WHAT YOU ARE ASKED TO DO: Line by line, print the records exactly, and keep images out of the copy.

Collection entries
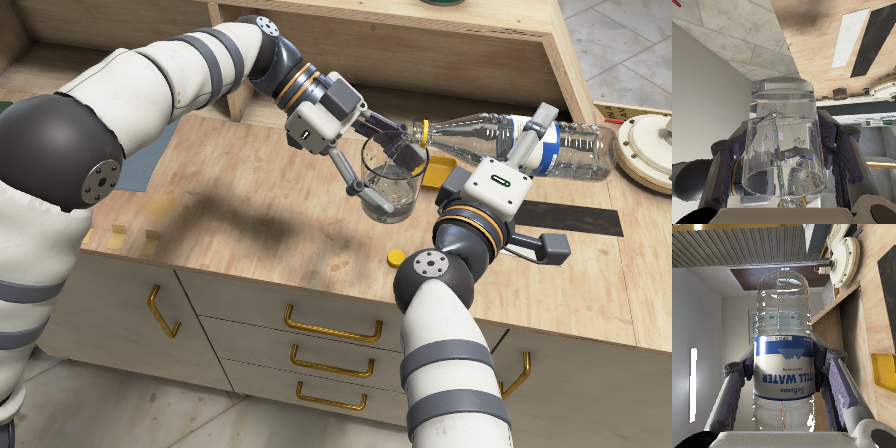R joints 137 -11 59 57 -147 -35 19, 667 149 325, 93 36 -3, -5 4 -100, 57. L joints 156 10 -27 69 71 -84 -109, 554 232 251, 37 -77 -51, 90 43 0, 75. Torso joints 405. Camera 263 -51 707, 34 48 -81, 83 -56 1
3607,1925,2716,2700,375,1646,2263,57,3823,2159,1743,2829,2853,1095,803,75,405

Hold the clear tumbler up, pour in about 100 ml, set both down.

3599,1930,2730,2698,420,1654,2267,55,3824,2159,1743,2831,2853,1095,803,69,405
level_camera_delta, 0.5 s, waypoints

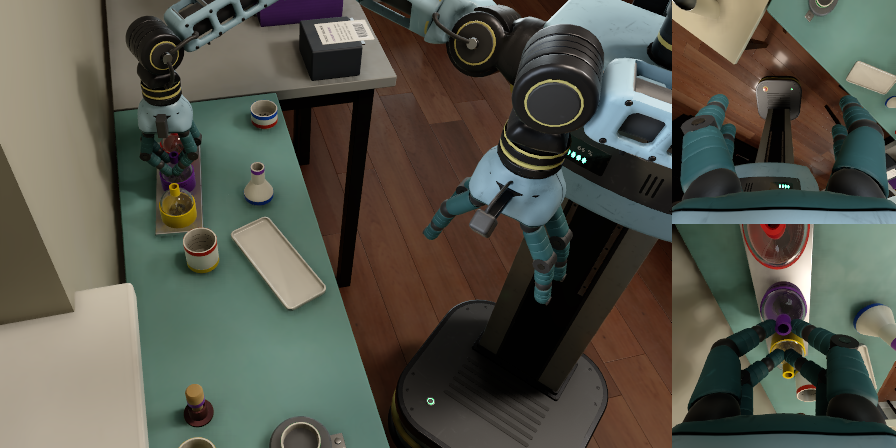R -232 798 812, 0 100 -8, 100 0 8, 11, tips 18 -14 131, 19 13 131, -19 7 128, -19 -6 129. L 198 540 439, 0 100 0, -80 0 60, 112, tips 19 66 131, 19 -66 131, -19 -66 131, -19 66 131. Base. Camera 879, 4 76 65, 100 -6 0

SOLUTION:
R joints 137 -11 59 57 -147 -35 19, 667 149 325, 93 36 -3, -5 4 -100, 57. L joints 156 10 -27 69 71 -84 -109, 554 232 251, 37 -77 -51, 90 43 0, 75. Torso joints 405. Camera 263 -51 707, 34 48 -81, 83 -56 1
3607,1925,2716,2700,375,1646,2263,57,3823,2159,1743,2829,2853,1095,803,75,405

Hold the clear tumbler up, pour in about 100 ml, set both down.

3599,1930,2730,2698,420,1654,2267,55,3824,2159,1743,2831,2853,1095,803,69,405
level_camera_delta, 0.5 s, waypoints

R -232 798 812, 0 100 -8, 100 0 8, 11, tips 18 -14 131, 19 13 131, -19 7 128, -19 -6 129. L 198 540 439, 0 100 0, -80 0 60, 112, tips 19 66 131, 19 -66 131, -19 -66 131, -19 66 131. Base. Camera 879, 4 76 65, 100 -6 0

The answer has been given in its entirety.